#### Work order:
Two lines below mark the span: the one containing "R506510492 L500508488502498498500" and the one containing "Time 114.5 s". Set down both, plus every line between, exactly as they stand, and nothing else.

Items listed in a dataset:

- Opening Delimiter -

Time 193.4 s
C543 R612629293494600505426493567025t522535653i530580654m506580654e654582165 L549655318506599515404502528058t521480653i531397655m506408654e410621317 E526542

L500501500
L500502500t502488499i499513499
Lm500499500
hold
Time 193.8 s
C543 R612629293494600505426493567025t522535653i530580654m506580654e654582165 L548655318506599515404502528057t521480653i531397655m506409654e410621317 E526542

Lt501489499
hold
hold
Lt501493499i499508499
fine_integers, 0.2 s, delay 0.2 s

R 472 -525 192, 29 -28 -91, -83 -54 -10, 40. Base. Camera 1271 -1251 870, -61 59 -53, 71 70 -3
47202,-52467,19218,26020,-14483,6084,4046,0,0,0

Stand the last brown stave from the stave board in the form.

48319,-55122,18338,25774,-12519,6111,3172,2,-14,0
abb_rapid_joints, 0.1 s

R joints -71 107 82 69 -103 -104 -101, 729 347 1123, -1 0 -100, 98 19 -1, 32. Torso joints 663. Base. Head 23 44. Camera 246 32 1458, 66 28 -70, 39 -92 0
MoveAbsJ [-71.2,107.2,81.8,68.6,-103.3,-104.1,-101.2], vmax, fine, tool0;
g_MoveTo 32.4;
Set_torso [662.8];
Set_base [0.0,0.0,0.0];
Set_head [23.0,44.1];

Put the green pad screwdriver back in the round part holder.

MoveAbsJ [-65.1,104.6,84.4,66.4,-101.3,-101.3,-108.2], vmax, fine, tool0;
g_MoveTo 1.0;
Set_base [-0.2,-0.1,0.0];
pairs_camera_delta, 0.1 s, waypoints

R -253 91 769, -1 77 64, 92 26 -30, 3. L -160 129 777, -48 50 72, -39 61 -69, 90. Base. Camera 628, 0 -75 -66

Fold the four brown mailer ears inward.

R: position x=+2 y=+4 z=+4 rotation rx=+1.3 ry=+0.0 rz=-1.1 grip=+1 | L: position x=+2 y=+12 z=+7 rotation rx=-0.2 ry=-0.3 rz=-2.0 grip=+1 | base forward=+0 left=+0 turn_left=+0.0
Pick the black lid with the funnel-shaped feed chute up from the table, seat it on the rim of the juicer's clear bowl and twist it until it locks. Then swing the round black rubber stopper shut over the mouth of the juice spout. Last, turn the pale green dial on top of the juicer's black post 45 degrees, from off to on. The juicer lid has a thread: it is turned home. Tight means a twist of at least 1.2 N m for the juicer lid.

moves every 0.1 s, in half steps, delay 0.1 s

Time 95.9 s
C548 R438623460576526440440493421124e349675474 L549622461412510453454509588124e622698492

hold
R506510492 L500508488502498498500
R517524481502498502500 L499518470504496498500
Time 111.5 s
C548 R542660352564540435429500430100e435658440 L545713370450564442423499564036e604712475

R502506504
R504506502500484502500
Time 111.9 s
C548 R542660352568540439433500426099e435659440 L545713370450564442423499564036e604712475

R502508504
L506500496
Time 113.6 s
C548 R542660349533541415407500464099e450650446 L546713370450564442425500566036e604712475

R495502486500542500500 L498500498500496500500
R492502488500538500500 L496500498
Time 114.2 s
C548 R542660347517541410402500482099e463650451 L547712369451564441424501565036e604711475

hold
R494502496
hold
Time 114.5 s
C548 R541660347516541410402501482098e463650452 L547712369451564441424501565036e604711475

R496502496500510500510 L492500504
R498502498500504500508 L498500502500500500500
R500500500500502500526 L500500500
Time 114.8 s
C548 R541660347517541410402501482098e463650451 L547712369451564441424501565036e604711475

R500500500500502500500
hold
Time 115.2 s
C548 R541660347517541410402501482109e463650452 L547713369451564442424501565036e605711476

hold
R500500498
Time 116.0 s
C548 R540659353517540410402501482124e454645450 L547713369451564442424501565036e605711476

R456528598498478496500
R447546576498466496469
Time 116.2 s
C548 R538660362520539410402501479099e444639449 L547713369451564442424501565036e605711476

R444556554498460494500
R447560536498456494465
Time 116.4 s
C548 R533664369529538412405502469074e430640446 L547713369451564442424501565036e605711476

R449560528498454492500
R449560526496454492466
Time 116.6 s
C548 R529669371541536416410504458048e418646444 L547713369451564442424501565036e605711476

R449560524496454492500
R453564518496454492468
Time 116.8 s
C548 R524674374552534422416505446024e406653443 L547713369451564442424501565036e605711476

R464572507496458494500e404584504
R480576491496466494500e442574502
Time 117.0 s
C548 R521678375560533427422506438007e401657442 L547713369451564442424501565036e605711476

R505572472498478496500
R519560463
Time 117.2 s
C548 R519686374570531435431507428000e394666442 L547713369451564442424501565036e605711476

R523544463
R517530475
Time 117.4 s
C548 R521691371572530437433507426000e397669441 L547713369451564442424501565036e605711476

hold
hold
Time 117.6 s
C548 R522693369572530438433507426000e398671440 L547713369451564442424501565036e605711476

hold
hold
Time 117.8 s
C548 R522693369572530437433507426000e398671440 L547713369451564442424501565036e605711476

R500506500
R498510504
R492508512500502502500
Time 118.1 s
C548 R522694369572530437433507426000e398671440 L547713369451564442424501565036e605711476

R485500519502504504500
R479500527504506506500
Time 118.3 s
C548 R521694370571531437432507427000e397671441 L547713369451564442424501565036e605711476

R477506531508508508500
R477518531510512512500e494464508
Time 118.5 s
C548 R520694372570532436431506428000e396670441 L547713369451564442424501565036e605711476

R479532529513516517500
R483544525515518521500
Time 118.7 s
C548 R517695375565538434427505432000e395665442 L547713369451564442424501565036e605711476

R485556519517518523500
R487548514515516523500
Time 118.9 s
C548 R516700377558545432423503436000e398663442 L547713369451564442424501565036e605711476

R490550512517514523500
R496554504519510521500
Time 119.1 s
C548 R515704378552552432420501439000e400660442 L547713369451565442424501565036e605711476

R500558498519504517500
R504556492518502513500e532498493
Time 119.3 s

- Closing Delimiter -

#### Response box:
R506510492 L500508488502498498500
R517524481502498502500 L499518470504496498500
Time 111.5 s
C548 R542660352564540435429500430100e435658440 L545713370450564442423499564036e604712475

R502506504
R504506502500484502500
Time 111.9 s
C548 R542660352568540439433500426099e435659440 L545713370450564442423499564036e604712475

R502508504
L506500496
Time 113.6 s
C548 R542660349533541415407500464099e450650446 L546713370450564442425500566036e604712475

R495502486500542500500 L498500498500496500500
R492502488500538500500 L496500498
Time 114.2 s
C548 R542660347517541410402500482099e463650451 L547712369451564441424501565036e604711475

hold
R494502496
hold
Time 114.5 s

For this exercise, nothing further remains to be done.